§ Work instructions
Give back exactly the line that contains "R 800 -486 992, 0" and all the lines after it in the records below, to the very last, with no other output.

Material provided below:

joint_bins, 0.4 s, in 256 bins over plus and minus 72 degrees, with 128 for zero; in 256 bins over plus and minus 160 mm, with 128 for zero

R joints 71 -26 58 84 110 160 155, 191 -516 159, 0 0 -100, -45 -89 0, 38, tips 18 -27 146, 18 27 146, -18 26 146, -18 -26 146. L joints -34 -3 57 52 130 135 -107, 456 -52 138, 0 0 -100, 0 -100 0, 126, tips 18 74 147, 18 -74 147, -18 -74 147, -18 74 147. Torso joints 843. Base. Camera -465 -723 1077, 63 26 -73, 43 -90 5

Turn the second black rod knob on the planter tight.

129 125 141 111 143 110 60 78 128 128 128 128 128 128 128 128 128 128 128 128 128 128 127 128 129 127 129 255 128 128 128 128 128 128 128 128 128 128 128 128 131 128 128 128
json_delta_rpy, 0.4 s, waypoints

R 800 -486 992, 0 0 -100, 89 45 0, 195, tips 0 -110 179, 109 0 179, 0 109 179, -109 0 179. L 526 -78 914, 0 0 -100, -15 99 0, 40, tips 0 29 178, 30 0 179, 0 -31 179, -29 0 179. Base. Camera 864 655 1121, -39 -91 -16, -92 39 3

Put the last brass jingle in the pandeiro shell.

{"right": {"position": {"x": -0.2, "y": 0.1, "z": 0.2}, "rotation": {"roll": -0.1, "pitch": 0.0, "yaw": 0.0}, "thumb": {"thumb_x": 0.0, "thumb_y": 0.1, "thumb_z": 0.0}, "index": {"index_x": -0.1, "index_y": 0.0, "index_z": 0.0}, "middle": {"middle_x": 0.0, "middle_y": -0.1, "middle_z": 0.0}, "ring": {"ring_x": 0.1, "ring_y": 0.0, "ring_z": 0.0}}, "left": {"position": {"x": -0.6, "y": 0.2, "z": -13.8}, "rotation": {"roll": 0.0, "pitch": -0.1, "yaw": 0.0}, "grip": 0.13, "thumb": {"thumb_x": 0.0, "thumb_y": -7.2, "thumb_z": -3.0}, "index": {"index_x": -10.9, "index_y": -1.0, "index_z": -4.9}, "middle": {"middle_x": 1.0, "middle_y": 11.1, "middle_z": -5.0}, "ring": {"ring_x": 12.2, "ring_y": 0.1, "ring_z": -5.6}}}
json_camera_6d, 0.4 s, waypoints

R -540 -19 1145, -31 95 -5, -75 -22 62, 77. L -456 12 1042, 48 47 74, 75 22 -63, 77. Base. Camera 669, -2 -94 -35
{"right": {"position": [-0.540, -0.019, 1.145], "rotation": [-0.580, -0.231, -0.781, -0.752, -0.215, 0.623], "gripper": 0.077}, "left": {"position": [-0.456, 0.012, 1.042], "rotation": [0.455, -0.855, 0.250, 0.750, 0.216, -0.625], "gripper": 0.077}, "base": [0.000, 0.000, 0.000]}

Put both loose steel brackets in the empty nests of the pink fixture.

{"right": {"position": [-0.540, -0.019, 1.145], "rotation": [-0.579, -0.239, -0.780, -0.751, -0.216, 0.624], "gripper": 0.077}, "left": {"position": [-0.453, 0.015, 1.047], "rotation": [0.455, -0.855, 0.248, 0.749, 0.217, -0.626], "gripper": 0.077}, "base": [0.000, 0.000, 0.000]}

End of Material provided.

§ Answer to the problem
R 800 -486 992, 0 0 -100, 89 45 0, 195, tips 0 -110 179, 109 0 179, 0 109 179, -109 0 179. L 526 -78 914, 0 0 -100, -15 99 0, 40, tips 0 29 178, 30 0 179, 0 -31 179, -29 0 179. Base. Camera 864 655 1121, -39 -91 -16, -92 39 3

Put the last brass jingle in the pandeiro shell.

{"right": {"position": {"x": -0.2, "y": 0.1, "z": 0.2}, "rotation": {"roll": -0.1, "pitch": 0.0, "yaw": 0.0}, "thumb": {"thumb_x": 0.0, "thumb_y": 0.1, "thumb_z": 0.0}, "index": {"index_x": -0.1, "index_y": 0.0, "index_z": 0.0}, "middle": {"middle_x": 0.0, "middle_y": -0.1, "middle_z": 0.0}, "ring": {"ring_x": 0.1, "ring_y": 0.0, "ring_z": 0.0}}, "left": {"position": {"x": -0.6, "y": 0.2, "z": -13.8}, "rotation": {"roll": 0.0, "pitch": -0.1, "yaw": 0.0}, "grip": 0.13, "thumb": {"thumb_x": 0.0, "thumb_y": -7.2, "thumb_z": -3.0}, "index": {"index_x": -10.9, "index_y": -1.0, "index_z": -4.9}, "middle": {"middle_x": 1.0, "middle_y": 11.1, "middle_z": -5.0}, "ring": {"ring_x": 12.2, "ring_y": 0.1, "ring_z": -5.6}}}
json_camera_6d, 0.4 s, waypoints

R -540 -19 1145, -31 95 -5, -75 -22 62, 77. L -456 12 1042, 48 47 74, 75 22 -63, 77. Base. Camera 669, -2 -94 -35
{"right": {"position": [-0.540, -0.019, 1.145], "rotation": [-0.580, -0.231, -0.781, -0.752, -0.215, 0.623], "gripper": 0.077}, "left": {"position": [-0.456, 0.012, 1.042], "rotation": [0.455, -0.855, 0.250, 0.750, 0.216, -0.625], "gripper": 0.077}, "base": [0.000, 0.000, 0.000]}

Put both loose steel brackets in the empty nests of the pink fixture.

{"right": {"position": [-0.540, -0.019, 1.145], "rotation": [-0.579, -0.239, -0.780, -0.751, -0.216, 0.624], "gripper": 0.077}, "left": {"position": [-0.453, 0.015, 1.047], "rotation": [0.455, -0.855, 0.248, 0.749, 0.217, -0.626], "gripper": 0.077}, "base": [0.000, 0.000, 0.000]}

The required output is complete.